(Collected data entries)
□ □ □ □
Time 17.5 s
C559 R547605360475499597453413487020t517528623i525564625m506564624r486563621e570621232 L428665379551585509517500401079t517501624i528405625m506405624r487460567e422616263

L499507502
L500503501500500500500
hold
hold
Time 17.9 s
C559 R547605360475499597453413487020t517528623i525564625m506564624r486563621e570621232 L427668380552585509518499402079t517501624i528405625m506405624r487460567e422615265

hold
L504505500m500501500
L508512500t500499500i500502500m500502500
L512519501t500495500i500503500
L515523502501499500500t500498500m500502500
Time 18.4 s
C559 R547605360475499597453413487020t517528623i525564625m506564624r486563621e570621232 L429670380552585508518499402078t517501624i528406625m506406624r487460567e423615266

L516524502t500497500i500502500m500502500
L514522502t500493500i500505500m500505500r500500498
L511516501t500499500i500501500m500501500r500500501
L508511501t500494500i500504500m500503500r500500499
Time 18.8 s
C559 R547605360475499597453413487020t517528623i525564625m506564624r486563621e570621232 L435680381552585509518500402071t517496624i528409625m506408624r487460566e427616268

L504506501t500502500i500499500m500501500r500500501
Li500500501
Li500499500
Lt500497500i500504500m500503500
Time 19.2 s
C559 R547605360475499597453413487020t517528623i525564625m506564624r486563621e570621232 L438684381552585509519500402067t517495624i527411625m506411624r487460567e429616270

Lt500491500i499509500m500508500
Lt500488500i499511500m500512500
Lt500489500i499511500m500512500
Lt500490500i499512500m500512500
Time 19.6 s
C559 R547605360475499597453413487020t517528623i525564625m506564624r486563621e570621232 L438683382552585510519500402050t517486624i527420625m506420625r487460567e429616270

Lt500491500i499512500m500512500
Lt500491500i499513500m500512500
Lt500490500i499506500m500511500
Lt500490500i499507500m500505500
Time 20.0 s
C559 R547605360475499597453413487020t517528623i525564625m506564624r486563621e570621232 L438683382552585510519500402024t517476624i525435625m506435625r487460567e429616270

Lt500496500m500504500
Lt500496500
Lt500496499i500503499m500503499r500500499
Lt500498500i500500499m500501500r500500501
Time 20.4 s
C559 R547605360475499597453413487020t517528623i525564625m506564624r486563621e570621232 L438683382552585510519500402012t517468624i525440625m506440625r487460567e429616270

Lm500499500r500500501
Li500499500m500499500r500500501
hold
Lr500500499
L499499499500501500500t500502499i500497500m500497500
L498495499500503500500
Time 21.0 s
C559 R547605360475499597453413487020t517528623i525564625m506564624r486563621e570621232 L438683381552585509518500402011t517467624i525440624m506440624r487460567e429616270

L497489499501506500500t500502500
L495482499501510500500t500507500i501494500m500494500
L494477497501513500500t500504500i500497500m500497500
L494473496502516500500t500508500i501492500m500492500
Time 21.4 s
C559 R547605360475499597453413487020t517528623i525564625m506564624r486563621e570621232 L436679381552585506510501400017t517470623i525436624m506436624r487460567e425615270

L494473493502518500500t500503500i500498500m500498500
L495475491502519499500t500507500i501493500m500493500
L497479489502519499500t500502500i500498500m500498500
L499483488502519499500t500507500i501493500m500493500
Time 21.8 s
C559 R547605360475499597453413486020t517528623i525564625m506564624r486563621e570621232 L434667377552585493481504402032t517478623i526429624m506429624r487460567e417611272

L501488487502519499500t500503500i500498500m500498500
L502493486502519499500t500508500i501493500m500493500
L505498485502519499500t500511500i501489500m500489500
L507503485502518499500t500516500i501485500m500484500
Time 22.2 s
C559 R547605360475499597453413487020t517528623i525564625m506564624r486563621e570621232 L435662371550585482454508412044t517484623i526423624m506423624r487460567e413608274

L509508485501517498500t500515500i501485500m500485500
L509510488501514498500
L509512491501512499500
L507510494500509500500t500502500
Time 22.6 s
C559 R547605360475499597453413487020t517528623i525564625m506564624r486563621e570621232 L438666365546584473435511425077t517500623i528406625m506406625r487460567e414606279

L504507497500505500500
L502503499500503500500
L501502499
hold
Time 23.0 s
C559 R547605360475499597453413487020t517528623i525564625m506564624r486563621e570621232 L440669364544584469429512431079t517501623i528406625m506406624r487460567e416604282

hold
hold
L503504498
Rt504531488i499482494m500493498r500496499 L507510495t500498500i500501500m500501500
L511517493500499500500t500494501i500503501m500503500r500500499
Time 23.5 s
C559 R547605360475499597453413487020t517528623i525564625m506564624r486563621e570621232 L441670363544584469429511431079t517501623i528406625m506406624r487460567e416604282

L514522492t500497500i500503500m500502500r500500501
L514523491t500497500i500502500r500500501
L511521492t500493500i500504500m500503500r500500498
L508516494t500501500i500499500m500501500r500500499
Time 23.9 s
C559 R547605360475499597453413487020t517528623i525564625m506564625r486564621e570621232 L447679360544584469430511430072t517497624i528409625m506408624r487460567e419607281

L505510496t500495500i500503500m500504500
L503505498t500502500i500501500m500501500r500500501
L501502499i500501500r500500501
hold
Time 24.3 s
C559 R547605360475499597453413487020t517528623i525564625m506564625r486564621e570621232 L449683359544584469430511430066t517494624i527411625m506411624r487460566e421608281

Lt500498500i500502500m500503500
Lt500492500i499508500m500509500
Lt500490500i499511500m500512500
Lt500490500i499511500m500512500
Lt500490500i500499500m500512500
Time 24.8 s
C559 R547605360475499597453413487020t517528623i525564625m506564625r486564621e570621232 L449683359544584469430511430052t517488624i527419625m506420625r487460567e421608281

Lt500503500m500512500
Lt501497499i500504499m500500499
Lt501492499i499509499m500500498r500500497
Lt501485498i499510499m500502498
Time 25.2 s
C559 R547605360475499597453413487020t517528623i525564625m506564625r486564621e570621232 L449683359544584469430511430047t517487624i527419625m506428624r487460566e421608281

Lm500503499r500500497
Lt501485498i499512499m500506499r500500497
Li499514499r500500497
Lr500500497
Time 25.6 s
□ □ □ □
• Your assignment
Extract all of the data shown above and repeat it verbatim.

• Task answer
Time 17.5 s
C559 R547605360475499597453413487020t517528623i525564625m506564624r486563621e570621232 L428665379551585509517500401079t517501624i528405625m506405624r487460567e422616263

L499507502
L500503501500500500500
hold
hold
Time 17.9 s
C559 R547605360475499597453413487020t517528623i525564625m506564624r486563621e570621232 L427668380552585509518499402079t517501624i528405625m506405624r487460567e422615265

hold
L504505500m500501500
L508512500t500499500i500502500m500502500
L512519501t500495500i500503500
L515523502501499500500t500498500m500502500
Time 18.4 s
C559 R547605360475499597453413487020t517528623i525564625m506564624r486563621e570621232 L429670380552585508518499402078t517501624i528406625m506406624r487460567e423615266

L516524502t500497500i500502500m500502500
L514522502t500493500i500505500m500505500r500500498
L511516501t500499500i500501500m500501500r500500501
L508511501t500494500i500504500m500503500r500500499
Time 18.8 s
C559 R547605360475499597453413487020t517528623i525564625m506564624r486563621e570621232 L435680381552585509518500402071t517496624i528409625m506408624r487460566e427616268

L504506501t500502500i500499500m500501500r500500501
Li500500501
Li500499500
Lt500497500i500504500m500503500
Time 19.2 s
C559 R547605360475499597453413487020t517528623i525564625m506564624r486563621e570621232 L438684381552585509519500402067t517495624i527411625m506411624r487460567e429616270

Lt500491500i499509500m500508500
Lt500488500i499511500m500512500
Lt500489500i499511500m500512500
Lt500490500i499512500m500512500
Time 19.6 s
C559 R547605360475499597453413487020t517528623i525564625m506564624r486563621e570621232 L438683382552585510519500402050t517486624i527420625m506420625r487460567e429616270

Lt500491500i499512500m500512500
Lt500491500i499513500m500512500
Lt500490500i499506500m500511500
Lt500490500i499507500m500505500
Time 20.0 s
C559 R547605360475499597453413487020t517528623i525564625m506564624r486563621e570621232 L438683382552585510519500402024t517476624i525435625m506435625r487460567e429616270

Lt500496500m500504500
Lt500496500
Lt500496499i500503499m500503499r500500499
Lt500498500i500500499m500501500r500500501
Time 20.4 s
C559 R547605360475499597453413487020t517528623i525564625m506564624r486563621e570621232 L438683382552585510519500402012t517468624i525440625m506440625r487460567e429616270

Lm500499500r500500501
Li500499500m500499500r500500501
hold
Lr500500499
L499499499500501500500t500502499i500497500m500497500
L498495499500503500500
Time 21.0 s
C559 R547605360475499597453413487020t517528623i525564625m506564624r486563621e570621232 L438683381552585509518500402011t517467624i525440624m506440624r487460567e429616270

L497489499501506500500t500502500
L495482499501510500500t500507500i501494500m500494500
L494477497501513500500t500504500i500497500m500497500
L494473496502516500500t500508500i501492500m500492500
Time 21.4 s
C559 R547605360475499597453413487020t517528623i525564625m506564624r486563621e570621232 L436679381552585506510501400017t517470623i525436624m506436624r487460567e425615270

L494473493502518500500t500503500i500498500m500498500
L495475491502519499500t500507500i501493500m500493500
L497479489502519499500t500502500i500498500m500498500
L499483488502519499500t500507500i501493500m500493500
Time 21.8 s
C559 R547605360475499597453413486020t517528623i525564625m506564624r486563621e570621232 L434667377552585493481504402032t517478623i526429624m506429624r487460567e417611272

L501488487502519499500t500503500i500498500m500498500
L502493486502519499500t500508500i501493500m500493500
L505498485502519499500t500511500i501489500m500489500
L507503485502518499500t500516500i501485500m500484500
Time 22.2 s
C559 R547605360475499597453413487020t517528623i525564625m506564624r486563621e570621232 L435662371550585482454508412044t517484623i526423624m506423624r487460567e413608274

L509508485501517498500t500515500i501485500m500485500
L509510488501514498500
L509512491501512499500
L507510494500509500500t500502500
Time 22.6 s
C559 R547605360475499597453413487020t517528623i525564625m506564624r486563621e570621232 L438666365546584473435511425077t517500623i528406625m506406625r487460567e414606279

L504507497500505500500
L502503499500503500500
L501502499
hold
Time 23.0 s
C559 R547605360475499597453413487020t517528623i525564625m506564624r486563621e570621232 L440669364544584469429512431079t517501623i528406625m506406624r487460567e416604282

hold
hold
L503504498
Rt504531488i499482494m500493498r500496499 L507510495t500498500i500501500m500501500
L511517493500499500500t500494501i500503501m500503500r500500499
Time 23.5 s
C559 R547605360475499597453413487020t517528623i525564625m506564624r486563621e570621232 L441670363544584469429511431079t517501623i528406625m506406624r487460567e416604282

L514522492t500497500i500503500m500502500r500500501
L514523491t500497500i500502500r500500501
L511521492t500493500i500504500m500503500r500500498
L508516494t500501500i500499500m500501500r500500499
Time 23.9 s
C559 R547605360475499597453413487020t517528623i525564625m506564625r486564621e570621232 L447679360544584469430511430072t517497624i528409625m506408624r487460567e419607281

L505510496t500495500i500503500m500504500
L503505498t500502500i500501500m500501500r500500501
L501502499i500501500r500500501
hold
Time 24.3 s
C559 R547605360475499597453413487020t517528623i525564625m506564625r486564621e570621232 L449683359544584469430511430066t517494624i527411625m506411624r487460566e421608281

Lt500498500i500502500m500503500
Lt500492500i499508500m500509500
Lt500490500i499511500m500512500
Lt500490500i499511500m500512500
Lt500490500i500499500m500512500
Time 24.8 s
C559 R547605360475499597453413487020t517528623i525564625m506564625r486564621e570621232 L449683359544584469430511430052t517488624i527419625m506420625r487460567e421608281

Lt500503500m500512500
Lt501497499i500504499m500500499
Lt501492499i499509499m500500498r500500497
Lt501485498i499510499m500502498
Time 25.2 s
C559 R547605360475499597453413487020t517528623i525564625m506564625r486564621e570621232 L449683359544584469430511430047t517487624i527419625m506428624r487460566e421608281

Lm500503499r500500497
Lt501485498i499512499m500506499r500500497
Li499514499r500500497
Lr500500497
Time 25.6 s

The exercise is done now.